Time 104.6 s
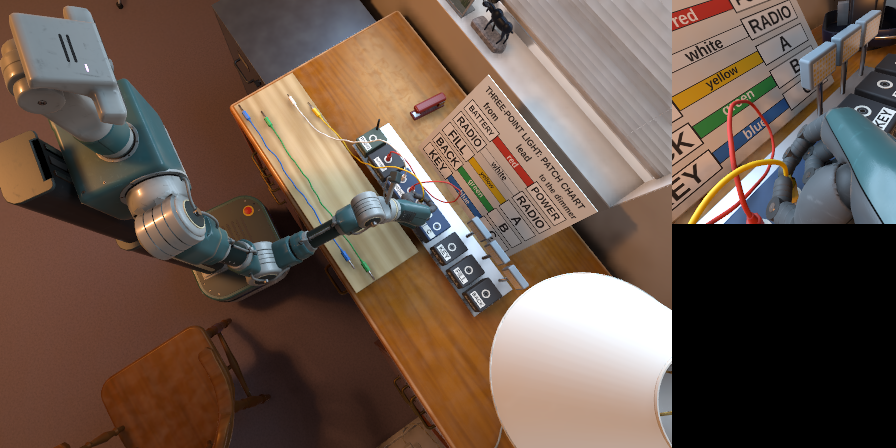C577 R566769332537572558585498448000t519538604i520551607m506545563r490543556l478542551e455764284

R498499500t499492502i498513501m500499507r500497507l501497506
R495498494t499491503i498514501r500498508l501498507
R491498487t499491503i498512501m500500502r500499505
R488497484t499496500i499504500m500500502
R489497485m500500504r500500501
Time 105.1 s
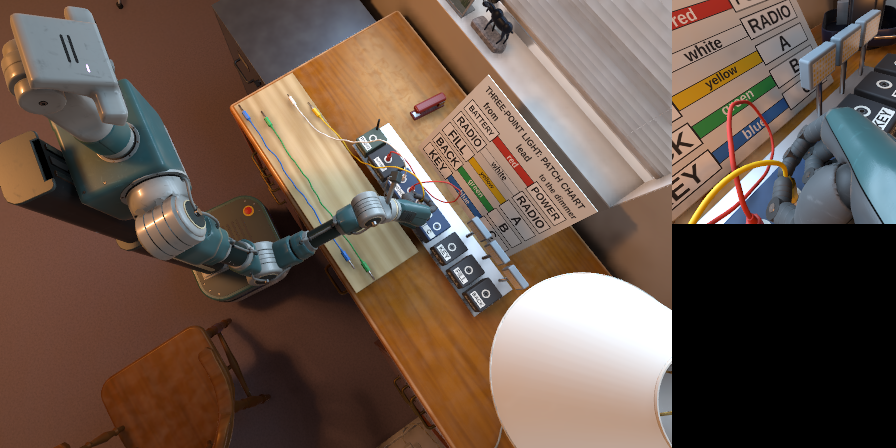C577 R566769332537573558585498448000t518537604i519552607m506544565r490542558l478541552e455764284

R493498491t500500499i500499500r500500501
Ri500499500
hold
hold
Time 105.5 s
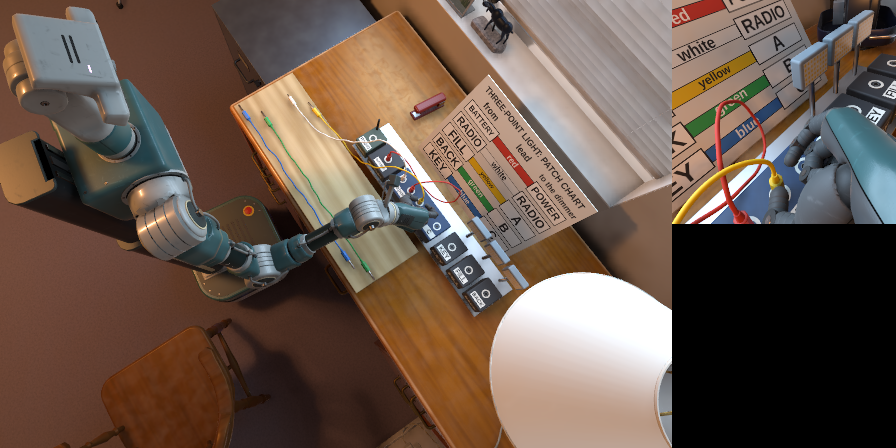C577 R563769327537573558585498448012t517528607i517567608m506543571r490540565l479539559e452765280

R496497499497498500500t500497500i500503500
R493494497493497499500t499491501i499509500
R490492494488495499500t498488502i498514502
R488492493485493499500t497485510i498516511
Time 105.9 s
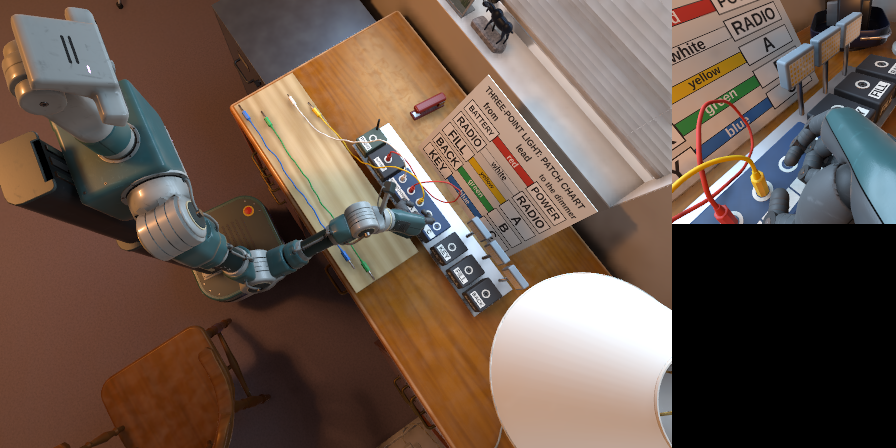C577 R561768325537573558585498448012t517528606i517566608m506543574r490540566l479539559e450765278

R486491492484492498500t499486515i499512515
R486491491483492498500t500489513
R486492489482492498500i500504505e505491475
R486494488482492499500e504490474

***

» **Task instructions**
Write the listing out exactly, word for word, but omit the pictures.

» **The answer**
Time 104.6 s
C577 R566769332537572558585498448000t519538604i520551607m506545563r490543556l478542551e455764284

R498499500t499492502i498513501m500499507r500497507l501497506
R495498494t499491503i498514501r500498508l501498507
R491498487t499491503i498512501m500500502r500499505
R488497484t499496500i499504500m500500502
R489497485m500500504r500500501
Time 105.1 s
C577 R566769332537573558585498448000t518537604i519552607m506544565r490542558l478541552e455764284

R493498491t500500499i500499500r500500501
Ri500499500
hold
hold
Time 105.5 s
C577 R563769327537573558585498448012t517528607i517567608m506543571r490540565l479539559e452765280

R496497499497498500500t500497500i500503500
R493494497493497499500t499491501i499509500
R490492494488495499500t498488502i498514502
R488492493485493499500t497485510i498516511
Time 105.9 s
C577 R561768325537573558585498448012t517528606i517566608m506543574r490540566l479539559e450765278

R486491492484492498500t499486515i499512515
R486491491483492498500t500489513
R486492489482492498500i500504505e505491475
R486494488482492499500e504490474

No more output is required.